The Council of Governments is also exploring other rail corridors, most notably along Interstate 35, connecting Fort Worth through San Antonio and all the way down to Laredo

At this time, no funding or investments have been committed to the Fort Worth-Dallas rail line, but getting the project environmentally cleared will help change that, Wheeler said. By clearing these hurdles upfront, potential partners will be more likely to invest.

“We’ve heard from several entities that operate high-speed rail around the world, private entities that are interested in funding projects — the major risks that they face coming to the U.S. to try and replicate their success here is they don’t know the federal environmental process like we do, and facing those risks costs money to them,” Wheeler said.

Funding for the Fort Worth-Dallas high-speed rail line will either be fully privately funded or be a public-private partnership. 

Want to share your thoughts on the Fort-Worth-Dallas high-speed rail project? Attend the following public meeting sessions:

  • 5-7:30 p.m. Thursday, Aug. 29, at the North Central Texas Council of Governments’ Pitstick Room (616 Six Flag Drive Arlington, TX).
  • 4-7 p.m. Thursday, Aug. 31, at the Fort Worth Central Station’s Community Room (1001 Jones St. Fort Worth, TX)
  • 5-7:30 p.m. Wednesday, Sept. 6, at the Tony Shotwell Life Center (2750 Graham St., Grand Prairie, TX)
  • 4-7 p.m. Thursday, Sept. 7, at the West Dallas Multipurpose Center (2828 Fishtrap Road, Dallas, TX)

Once the project is environmentally cleared, the Council of Governments plans to reopen conversations with investors about getting dollars set aside for the corridor, especially now that the Dallas-Houston project is rolling again. Travel between Dallas and Houston would take less than 90 minutes. 

“It’s less of a question of if and more of when for something like that to occur, especially as fast as the state of Texas is growing, as fast as the metros for DFW and Houston are growing. Something’s going to happen,” Wheeler said.

One benefit the Fort Worth-Dallas project has compared to the Dallas-Houston project is the publicly owned right-of-way for the rail line. Since the Fort Worth-Dallas corridor will be parallel to I-30, there will be a limited need to acquire private land. In the case of the Dallas-Houston corridor, the need to purchase land to lay tracks slowed down the project by at least 10 years

Renewed discussion for high-speed rail in Texas comes at a time when unprecedented investment in the nation’s rail infrastructure is available for grabs. 

Allan Rutter, head of the Texas A&M Transportation Institute’s freight and investment analysis division, said Amtrak has many reasons to be interested in rail transportation in Texas, especially as more federal dollars are being invested in that transit option. 

That includes at least $66 million from the 2021 Bipartisan Infrastructure Law for rail.

“It makes sense for them to continue a relationship with Texas Central, and it makes sense for Texas to request discretionary grant funding under some of the $66 billion worth of intercity passenger rail money that was in the 2021 infrastructure bill,” Rutter said. 

Jason Abrams, senior public relations manager for Amtrak, said in an email that the company supports the state’s federal grant applications for high-speed rail along the Texas Triangle, connecting Dallas, Fort Worth, Houston and San Antonio. 

Investing in high-speed rail will help the region prosper, said Rick Harnish, executive director of the High-Speed Rail Alliance.
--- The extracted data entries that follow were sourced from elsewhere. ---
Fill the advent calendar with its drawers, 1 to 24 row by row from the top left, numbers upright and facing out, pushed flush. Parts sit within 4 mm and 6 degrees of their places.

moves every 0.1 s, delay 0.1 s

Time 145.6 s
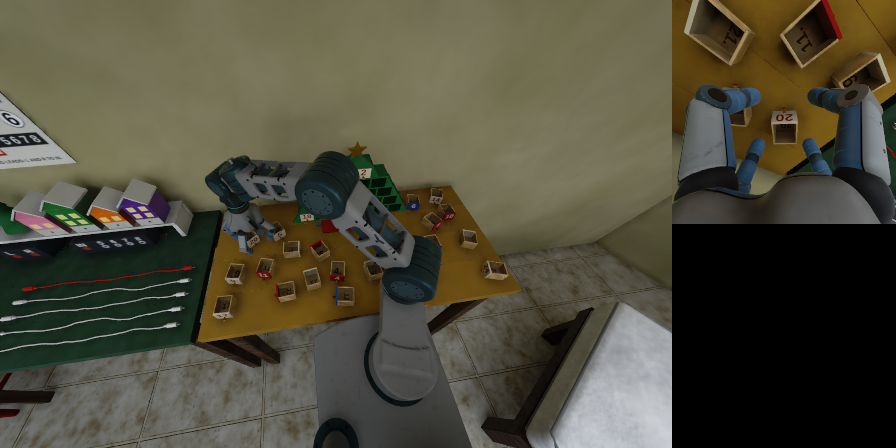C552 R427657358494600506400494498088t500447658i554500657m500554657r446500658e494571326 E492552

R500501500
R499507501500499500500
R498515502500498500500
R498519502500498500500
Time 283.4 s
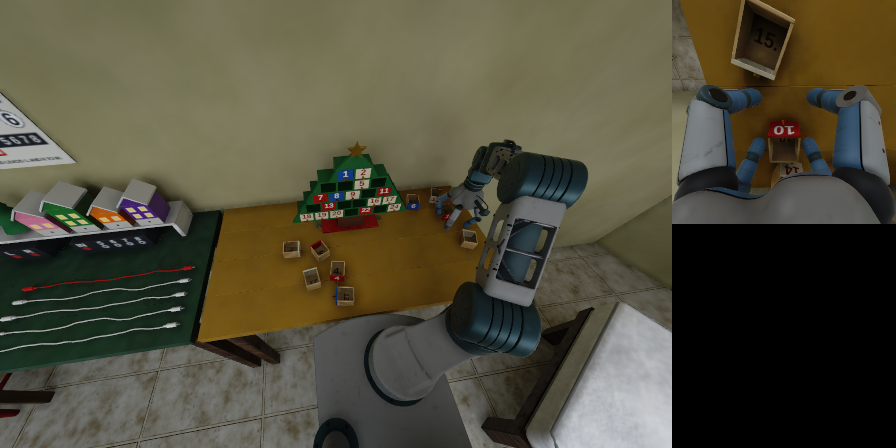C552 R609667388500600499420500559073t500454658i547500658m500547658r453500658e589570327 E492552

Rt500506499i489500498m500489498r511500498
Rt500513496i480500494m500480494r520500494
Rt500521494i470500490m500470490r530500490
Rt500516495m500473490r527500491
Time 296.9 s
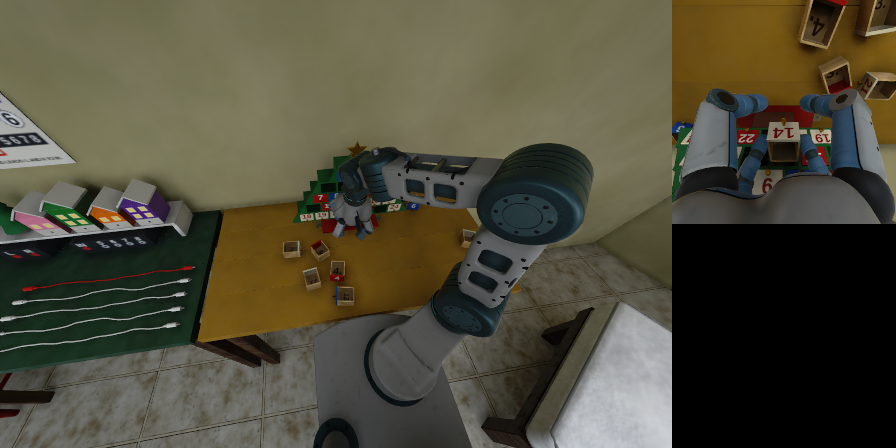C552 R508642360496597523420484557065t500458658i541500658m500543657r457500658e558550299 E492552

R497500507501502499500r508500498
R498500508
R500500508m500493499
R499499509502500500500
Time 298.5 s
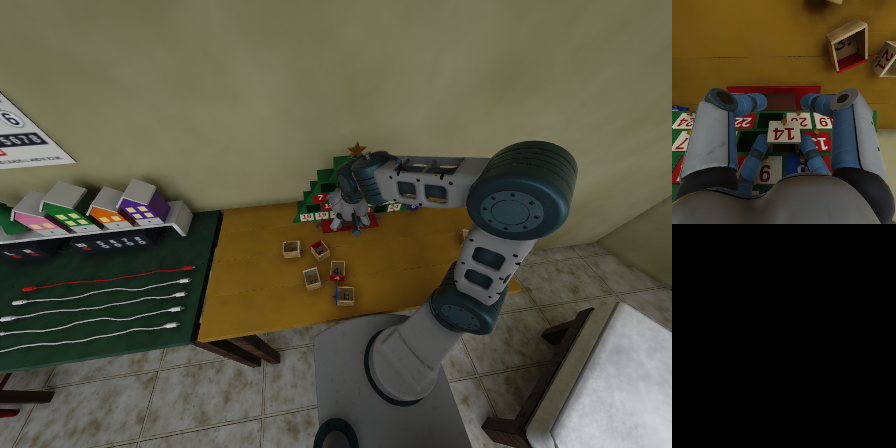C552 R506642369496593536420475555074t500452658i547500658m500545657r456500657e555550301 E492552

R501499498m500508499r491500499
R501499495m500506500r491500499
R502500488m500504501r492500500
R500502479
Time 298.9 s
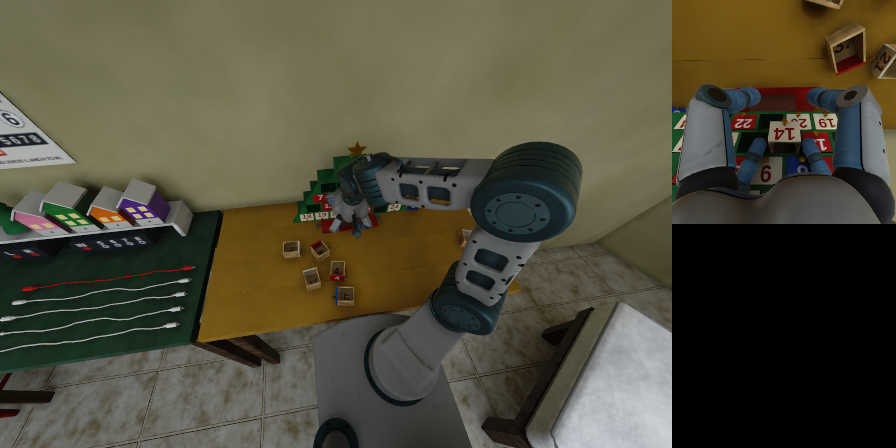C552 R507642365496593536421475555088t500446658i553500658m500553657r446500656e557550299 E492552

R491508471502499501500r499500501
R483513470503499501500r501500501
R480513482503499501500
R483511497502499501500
He commended the Council of Governments for its advanced work in getting the necessary clearance for an extension of a high-speed rail line connecting Fort Worth to the Dallas-Houston line. 

“If the state was interested in carrying people by train, (the Dallas-Houston line and Dallas-Fort Worth line) would be one project,” Harnish said. “It really is a critical piece of making Texas work together better, and it makes the Dallas to Houston project much better, much more valuable.”
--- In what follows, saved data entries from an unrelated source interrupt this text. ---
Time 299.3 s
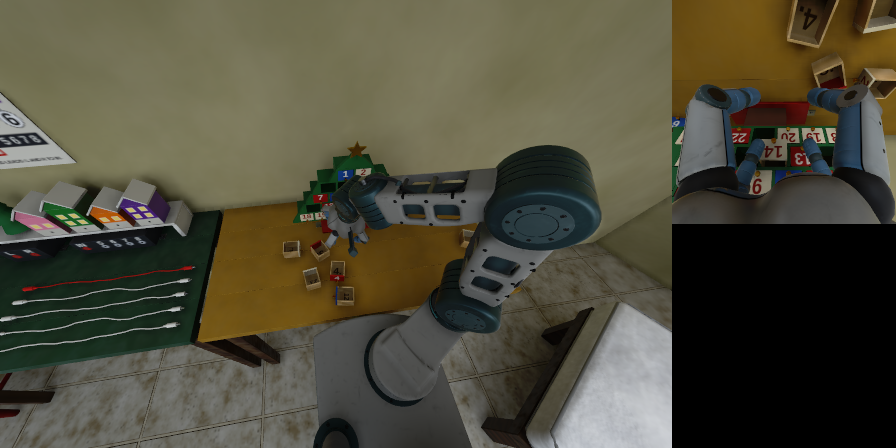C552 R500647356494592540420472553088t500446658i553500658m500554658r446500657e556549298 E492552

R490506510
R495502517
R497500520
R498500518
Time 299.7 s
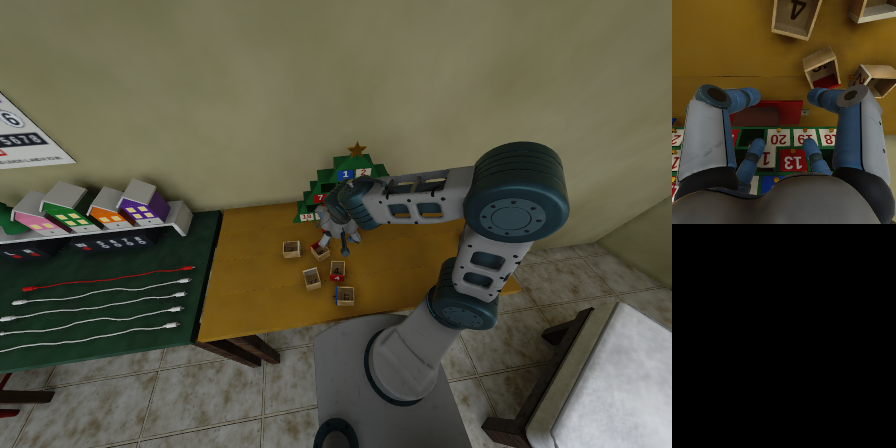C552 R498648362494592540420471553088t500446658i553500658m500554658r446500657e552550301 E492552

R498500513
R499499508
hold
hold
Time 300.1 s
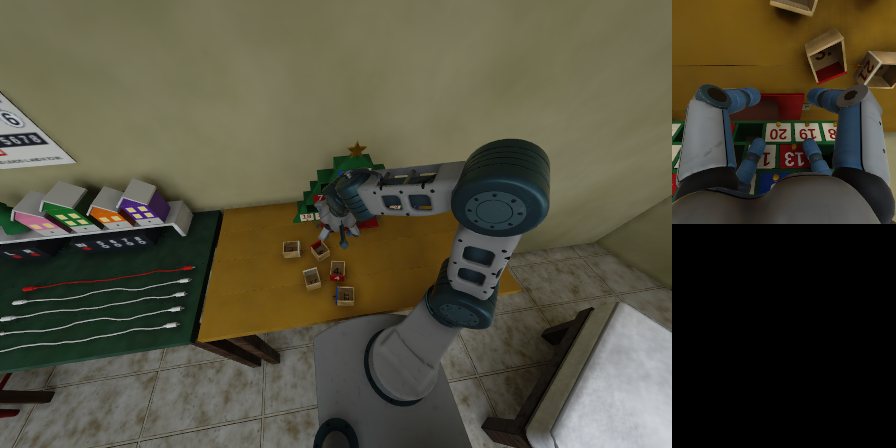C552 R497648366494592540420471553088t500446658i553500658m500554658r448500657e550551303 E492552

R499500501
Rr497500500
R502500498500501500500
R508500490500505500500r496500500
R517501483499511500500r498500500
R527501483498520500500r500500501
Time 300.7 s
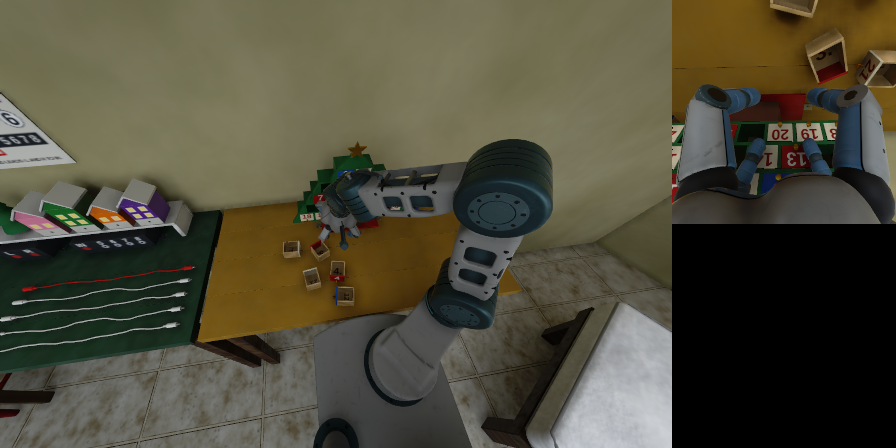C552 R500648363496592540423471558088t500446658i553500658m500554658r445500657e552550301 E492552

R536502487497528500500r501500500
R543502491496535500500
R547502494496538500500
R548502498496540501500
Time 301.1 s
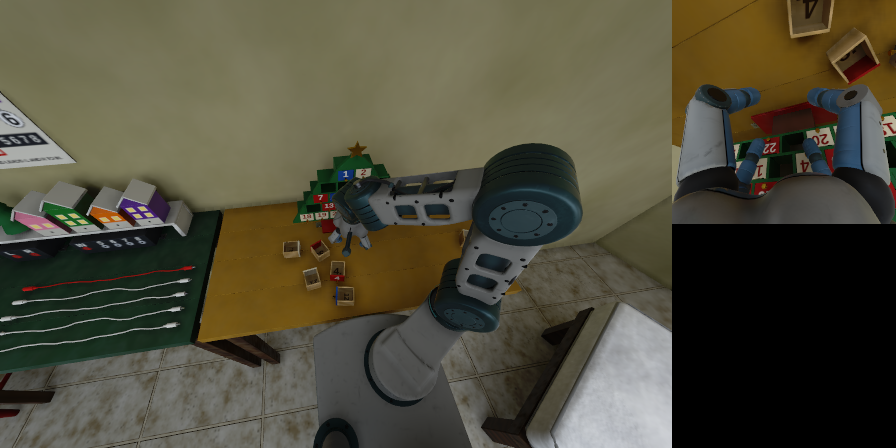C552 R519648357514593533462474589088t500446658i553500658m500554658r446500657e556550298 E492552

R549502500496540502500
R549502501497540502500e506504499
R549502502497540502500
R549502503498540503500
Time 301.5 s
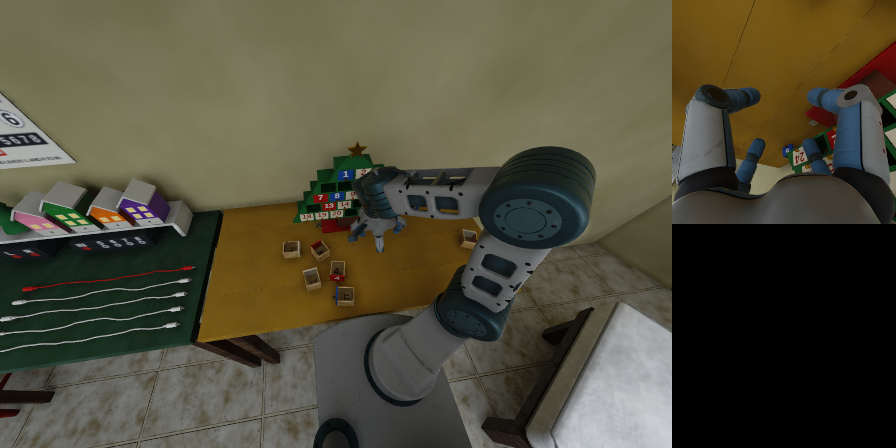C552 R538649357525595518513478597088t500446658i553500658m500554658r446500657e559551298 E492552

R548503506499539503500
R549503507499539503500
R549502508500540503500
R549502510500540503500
Fort Worth Mayor Mattie Parker applauded the partnership between Amtrak and Texas Central and encouraged high-speed rail along I-30. 
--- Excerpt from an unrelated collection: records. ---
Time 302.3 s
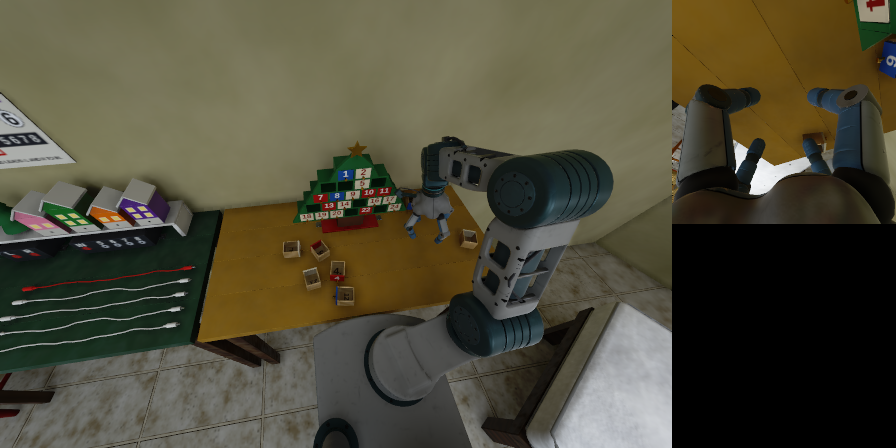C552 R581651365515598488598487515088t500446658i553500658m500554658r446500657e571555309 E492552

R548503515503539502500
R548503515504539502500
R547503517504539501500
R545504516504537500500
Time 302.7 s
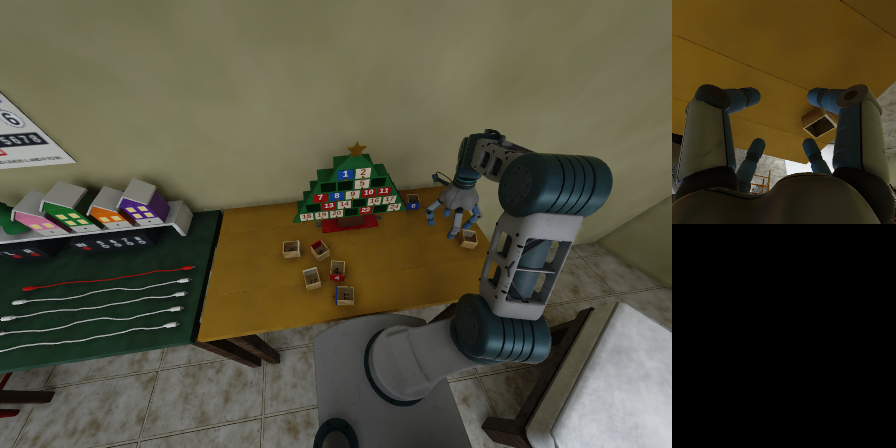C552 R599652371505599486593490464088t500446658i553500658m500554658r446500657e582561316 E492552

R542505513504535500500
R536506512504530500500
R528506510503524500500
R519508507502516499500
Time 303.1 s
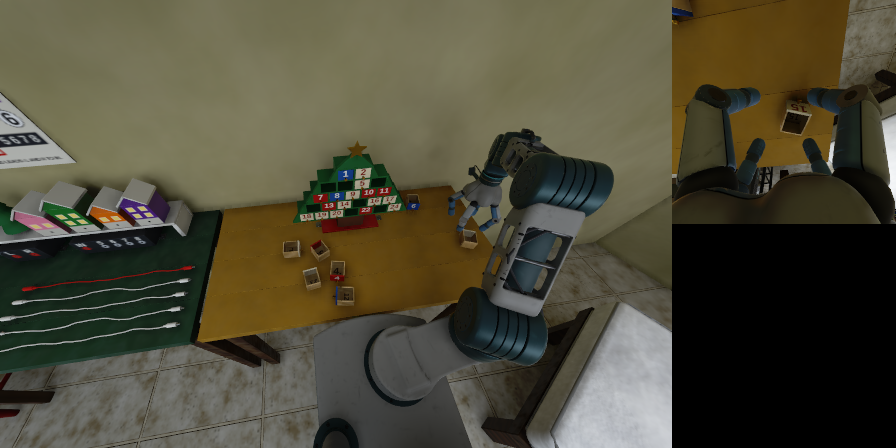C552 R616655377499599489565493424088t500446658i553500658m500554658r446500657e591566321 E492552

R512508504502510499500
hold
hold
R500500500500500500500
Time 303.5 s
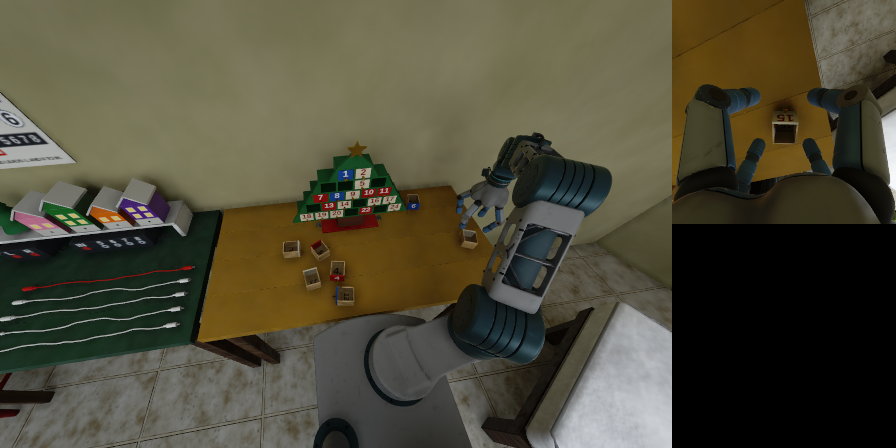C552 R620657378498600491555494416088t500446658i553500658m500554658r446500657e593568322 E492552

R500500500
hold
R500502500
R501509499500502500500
“With the collaboration of our North Texas neighbors, as well as the North Central Texas Council of Governments and our federal and private-sector partners, high-speed rail can be more than just a vision. It can become reality,” Parker said in a press release.

Arlington Mayor Jim Ross described the technology as transformative and complementary to the already existing transportation network. 

“Adding high-speed rail as an option for people to get to Arlington, whether they live or work here or are visiting our world-class Entertainment District, would be revolutionary,” Ross said in a news release. 

While the Dallas to Houston and Dallas to Fort Worth lines are still years away, Harnish said, it’s now up to the state to come up with a rail plan to connect all the major metropolitan areas in Texas. 

The goal is to have the Fort Worth-Dallas and Dallas-Houston lines be “one seat,” which means there are no transfers between each stop. 

“That’s something the state needs to show leadership on,” Harnish said. “And the fact that the state has not in any way since doing the initial planning of a high-speed line from Fort Worth to San Antonio, they’d been out of the game. And that’s a real bummer for the people who live in Texas.”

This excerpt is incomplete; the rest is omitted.